Each asset in all.assets contains:

FieldDescription
nameThe URL or filename of the analyzed image
tagsObject of detected tags grouped by name, each with score and source
colorsDominant colors with hex values, RGB, scores, and pixel fractions
nsfwContent moderation scores from each detection backend
descriptionsAI-generated descriptions from each LLM backend
facesDetected faces with emotions, age, and gender (if faces feature enabled)
textsOCR-extracted text with bounding polygons (if texts feature enabled)
brandsDetected logos/brands with confidence scores (if brands feature enabled)

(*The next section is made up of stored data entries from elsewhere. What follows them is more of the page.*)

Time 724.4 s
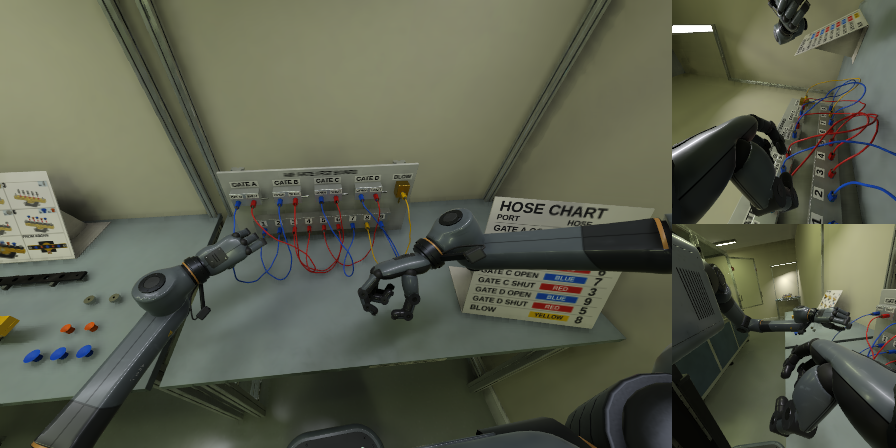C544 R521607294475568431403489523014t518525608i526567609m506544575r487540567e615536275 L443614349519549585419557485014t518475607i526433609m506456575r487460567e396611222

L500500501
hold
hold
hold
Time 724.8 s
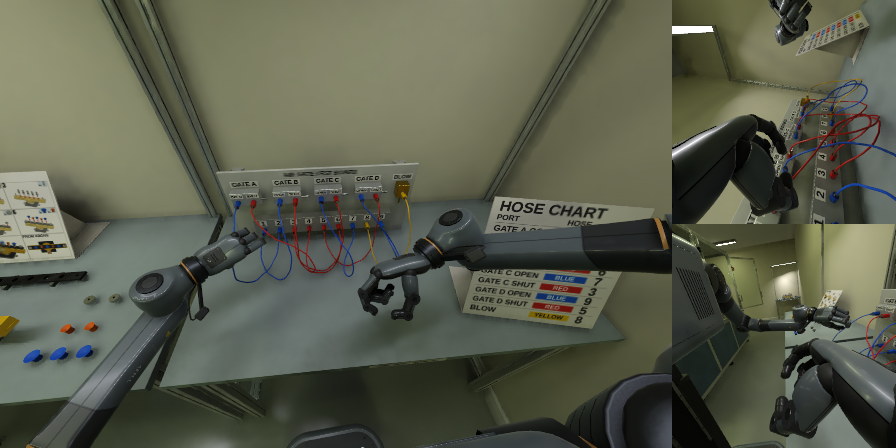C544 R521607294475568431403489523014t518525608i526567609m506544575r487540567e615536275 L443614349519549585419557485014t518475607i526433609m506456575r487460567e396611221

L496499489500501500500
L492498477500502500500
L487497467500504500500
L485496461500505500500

When you send multiple URLs or files, the API returns an async response with a response_uri to poll for results.

Terminal window
curl -X POST "https://api.visionati.com/api/fetch" \
-H "X-API-Key: Token YOUR_API_KEY" \
-H "Content-Type: application/json" \
-d '{"url": ["https://example.com/photo1.jpg", "https://example.com/photo2.jpg"]}'
{
"request_id": "267f99ce-c797-4855-807f-21b204edb7ed",
"user_id": 1,
"urls": ["https://example.com/photo1.jpg", "https://example.com/photo2.jpg"],
"files": 0,
"file_names": [],
"features": [],
"backends": [],
"role": "general",
"tag_score": 0.9,
"capture_interval": 0,
"max_frames": 3,
"success": true,
"response_uri": "https://api.visionati.com/api/response/267f99ce-c797-4855-807f-21b204edb7ed"
}

Use the response_uri to poll for results. See Async Responses for details.

Videos are always processed asynchronously. The API extracts frames at the specified capture_interval and analyzes each frame as a separate image.

See Video Processing for details on how video analysis works.